Рисование панно в детском саду «Теремок» безобразно попрало сразу оба эти принципа. А потом Занзибарского на семейной шкале ценностей из разряда гениальных живописцев немедленно переместили в разряд просто талантливых. Это тут же качественно изменило жизнь. Его меньше кормили, перестали замечать, не уделяли внимания, лишили секса, заставили по многу раз на дню выносить мусор, превратив это безобидное дело в настоящую муку.
Лениво возьмет теща из холодильника колбаски, к которой живописцу теперь и вовсе доступа нет, задумчиво отрежет от нее кусочек, снимет оболочку и, капризно выпятив губы, небрежно роняет в пространство: «Ах, Аристарх, не сочтите за труд, отнесите на помойку, а то, не ровен час, завоняется, а дочь моя к вони не привыкла. Она в семье прапорщика воспитывалась».
И Занзибарский услужливо бежал до мусорного бака, бормоча в бессильной злобе: «Твою вонь, старая карга, все равно ничто не перешибет, от тебя солдатским потом и портянками по сей день разит. Ничего, и на тебя лиса найдется».
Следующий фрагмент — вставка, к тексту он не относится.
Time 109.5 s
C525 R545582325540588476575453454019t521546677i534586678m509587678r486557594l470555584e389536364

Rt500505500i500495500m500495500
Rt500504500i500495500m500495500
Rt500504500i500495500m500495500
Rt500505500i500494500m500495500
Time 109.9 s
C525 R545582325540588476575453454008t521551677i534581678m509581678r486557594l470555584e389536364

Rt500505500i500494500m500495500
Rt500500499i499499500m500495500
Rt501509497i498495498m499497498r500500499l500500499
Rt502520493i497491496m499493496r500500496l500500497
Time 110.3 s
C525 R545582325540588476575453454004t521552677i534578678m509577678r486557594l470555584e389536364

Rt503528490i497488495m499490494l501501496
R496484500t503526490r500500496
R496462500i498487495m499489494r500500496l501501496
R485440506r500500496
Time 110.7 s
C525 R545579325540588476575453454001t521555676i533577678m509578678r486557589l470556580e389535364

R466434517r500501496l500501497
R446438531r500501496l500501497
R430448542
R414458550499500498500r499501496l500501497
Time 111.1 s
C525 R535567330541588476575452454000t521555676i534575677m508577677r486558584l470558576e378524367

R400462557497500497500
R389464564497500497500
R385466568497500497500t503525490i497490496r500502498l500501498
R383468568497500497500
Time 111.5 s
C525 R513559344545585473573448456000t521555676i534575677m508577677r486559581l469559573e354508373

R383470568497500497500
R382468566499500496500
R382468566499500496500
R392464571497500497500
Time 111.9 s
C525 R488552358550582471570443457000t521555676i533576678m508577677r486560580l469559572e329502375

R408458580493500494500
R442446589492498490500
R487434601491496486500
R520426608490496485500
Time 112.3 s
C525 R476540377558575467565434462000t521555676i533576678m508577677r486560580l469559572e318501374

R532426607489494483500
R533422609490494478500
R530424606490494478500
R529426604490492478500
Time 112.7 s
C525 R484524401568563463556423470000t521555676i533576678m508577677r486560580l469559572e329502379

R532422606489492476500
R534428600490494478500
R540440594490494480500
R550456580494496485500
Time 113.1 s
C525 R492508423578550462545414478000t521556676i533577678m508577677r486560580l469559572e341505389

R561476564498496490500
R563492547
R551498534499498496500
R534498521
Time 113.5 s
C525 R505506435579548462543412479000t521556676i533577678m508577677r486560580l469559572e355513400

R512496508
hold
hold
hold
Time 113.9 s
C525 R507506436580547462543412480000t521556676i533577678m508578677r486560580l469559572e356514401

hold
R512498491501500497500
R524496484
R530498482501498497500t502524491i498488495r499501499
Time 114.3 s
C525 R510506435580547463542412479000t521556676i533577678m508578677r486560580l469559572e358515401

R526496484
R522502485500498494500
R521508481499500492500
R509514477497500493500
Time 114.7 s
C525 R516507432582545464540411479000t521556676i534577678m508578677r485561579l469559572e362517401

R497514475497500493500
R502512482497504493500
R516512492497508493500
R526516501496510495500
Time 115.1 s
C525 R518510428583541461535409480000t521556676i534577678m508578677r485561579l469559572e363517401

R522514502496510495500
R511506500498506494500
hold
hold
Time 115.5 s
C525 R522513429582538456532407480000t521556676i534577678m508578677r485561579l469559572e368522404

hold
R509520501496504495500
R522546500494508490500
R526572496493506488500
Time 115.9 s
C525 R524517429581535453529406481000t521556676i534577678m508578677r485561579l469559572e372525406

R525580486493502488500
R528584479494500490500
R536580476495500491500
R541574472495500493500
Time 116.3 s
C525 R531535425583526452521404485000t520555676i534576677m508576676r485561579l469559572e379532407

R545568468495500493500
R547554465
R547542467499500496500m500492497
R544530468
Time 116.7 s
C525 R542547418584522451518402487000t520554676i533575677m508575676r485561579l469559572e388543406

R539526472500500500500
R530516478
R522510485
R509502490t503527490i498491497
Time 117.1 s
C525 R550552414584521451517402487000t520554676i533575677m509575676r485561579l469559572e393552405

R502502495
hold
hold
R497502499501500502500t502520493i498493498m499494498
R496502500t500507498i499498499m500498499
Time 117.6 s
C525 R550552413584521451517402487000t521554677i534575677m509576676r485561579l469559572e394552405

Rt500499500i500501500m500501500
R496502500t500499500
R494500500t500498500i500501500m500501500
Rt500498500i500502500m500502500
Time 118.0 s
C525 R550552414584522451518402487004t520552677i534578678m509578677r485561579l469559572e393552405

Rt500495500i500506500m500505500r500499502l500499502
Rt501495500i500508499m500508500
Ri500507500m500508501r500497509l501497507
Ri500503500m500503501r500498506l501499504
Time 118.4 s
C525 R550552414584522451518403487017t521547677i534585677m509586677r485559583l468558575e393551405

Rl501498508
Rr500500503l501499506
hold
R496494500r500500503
Главным следствием встречи с лисой стал народный суд. От большого скопления художников в маленьком выставочном зале с криво развешанными по стенам плохонькими полотнами стало душно и тошно. Он напоминал предбанник, заполненный потными, изнуренными и измордованными лицами со следами разрушенных надежд в плотных складках плебейской кожи, с алчным блеском в пустых глазах автоматов.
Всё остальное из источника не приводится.